San, dettaglio della moschea

San, dettaglio della moschea

Vitalità di una tradizione

Ai tempi nostri parlare di architettura in terra sembra un anacronismo, eppure passata la frenesia delle costruzioni in calcestruzzo molti architetti sono alla ricerca di nuovi mezzi di espressione meglio inseriti nell’ambiente naturale, più economici e più idonei dal punto di vista della salute ed è così che è stata riscoperta l’architettura in terra.
Per architettura in terra s’intendono varie tecniche costruttive, dal pisé, la terra compattata entro casseforme di legno, al mattone essiccato al sole o compattato secondo le tecniche più recenti.
Si tratta di una tecnica nota fin dalla più remota antichità che continua ad essere utilizzata in tutte le parti del mondo. Ne abbiamo esempi in Cina, in India, in Africa, in America e in Europa.
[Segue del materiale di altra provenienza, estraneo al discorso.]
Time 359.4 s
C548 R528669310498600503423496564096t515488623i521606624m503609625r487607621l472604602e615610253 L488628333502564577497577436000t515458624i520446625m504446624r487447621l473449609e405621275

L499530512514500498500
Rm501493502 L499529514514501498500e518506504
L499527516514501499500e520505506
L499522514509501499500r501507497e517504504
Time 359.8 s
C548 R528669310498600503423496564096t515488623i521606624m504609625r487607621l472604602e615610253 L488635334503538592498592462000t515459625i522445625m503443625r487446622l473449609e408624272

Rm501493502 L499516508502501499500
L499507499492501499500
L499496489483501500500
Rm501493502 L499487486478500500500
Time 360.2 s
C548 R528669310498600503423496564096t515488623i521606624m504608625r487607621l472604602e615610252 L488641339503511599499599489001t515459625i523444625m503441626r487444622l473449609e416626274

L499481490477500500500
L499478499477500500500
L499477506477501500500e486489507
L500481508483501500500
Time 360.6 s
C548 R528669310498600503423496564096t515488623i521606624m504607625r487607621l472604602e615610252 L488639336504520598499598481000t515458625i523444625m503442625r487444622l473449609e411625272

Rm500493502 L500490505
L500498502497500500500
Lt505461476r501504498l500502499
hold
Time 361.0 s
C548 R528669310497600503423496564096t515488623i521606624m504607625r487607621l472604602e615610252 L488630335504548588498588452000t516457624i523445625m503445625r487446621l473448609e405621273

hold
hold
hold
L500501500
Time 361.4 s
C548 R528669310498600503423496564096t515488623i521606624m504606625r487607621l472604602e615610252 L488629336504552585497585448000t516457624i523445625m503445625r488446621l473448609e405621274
Nello Yemen esistono dei veri grattacieli costruiti in terra, negli Stati Uniti vari architetti hanno costruito ville e quartieri residenziali nel Nuovo Messico, a San Paolo del Brasile alcuni quartieri popolari sono stati ricostruiti con tale sistema, in Egitto l’architetto Hassan Faty è stato uno dei precursori della riscoperta dell’architettura in terra.
I vantaggi di tale sistema di costruzione sono la facile reperibilità del materiale, il basso costo della lavorazione, che consente inoltre un notevole risparmio energetico rispetto ai mattoni cotti, l’ottimo isolamento termico (le case in terra sono fresche d’estate e calde d’inverno), la relativa facilità della messa in opera qualora non si costruisca in altezza, che consentirebbe l’autocostruzione, e l’ottima integrazione nell’ambiente naturale.
Da parte degli svantaggi vi è la necessità di un manutenzione regolare nelle regioni caratterizzate da una notevole piovosità, ovviabile tramite l’uso di intonaci contenenti una percentuale di cemento, e lo spessore delle pareti, che però contribuisce all’isolamento.
Questa esposizione, nel presentare un esempio di tale architettura che ha dimostrato una straordinaria vitalità nei secoli, intende aprire una riflessione su questo tema. L’architettura in terra potrebbe essere una delle soluzioni alternative alle bidonville che caratterizzano molte città del terzo mondo oltre a prestarsi ad una revisione in chiave ecologica delle tecniche costruttive e del modo di abitare.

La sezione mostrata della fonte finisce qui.